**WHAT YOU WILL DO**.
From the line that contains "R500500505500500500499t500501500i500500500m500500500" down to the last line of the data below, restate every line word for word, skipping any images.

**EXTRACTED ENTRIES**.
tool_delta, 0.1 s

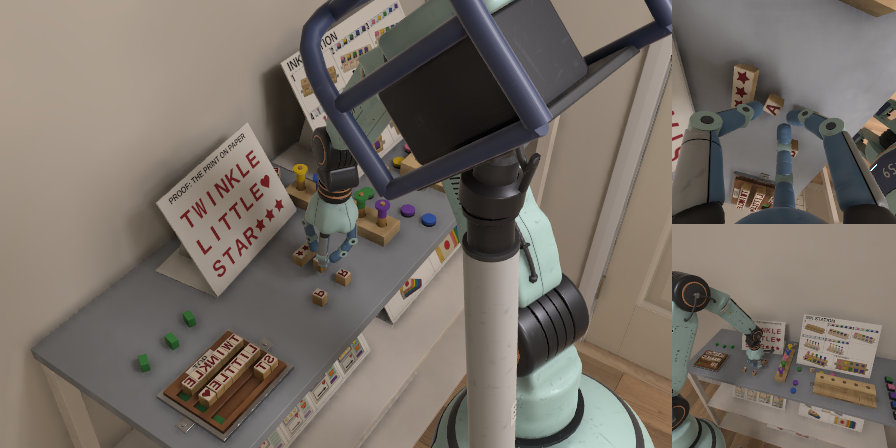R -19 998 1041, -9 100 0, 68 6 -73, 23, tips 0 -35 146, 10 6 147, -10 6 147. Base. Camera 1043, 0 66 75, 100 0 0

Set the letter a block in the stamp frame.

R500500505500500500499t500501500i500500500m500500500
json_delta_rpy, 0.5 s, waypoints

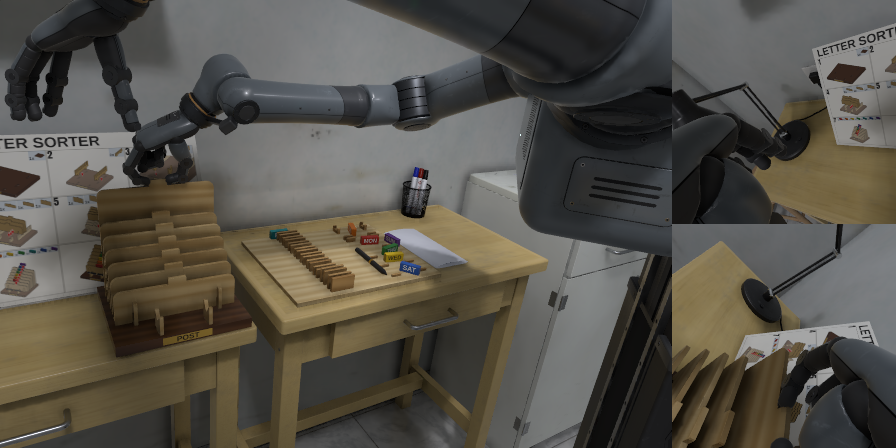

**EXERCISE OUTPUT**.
R500500505500500500499t500501500i500500500m500500500
json_delta_rpy, 0.5 s, waypoints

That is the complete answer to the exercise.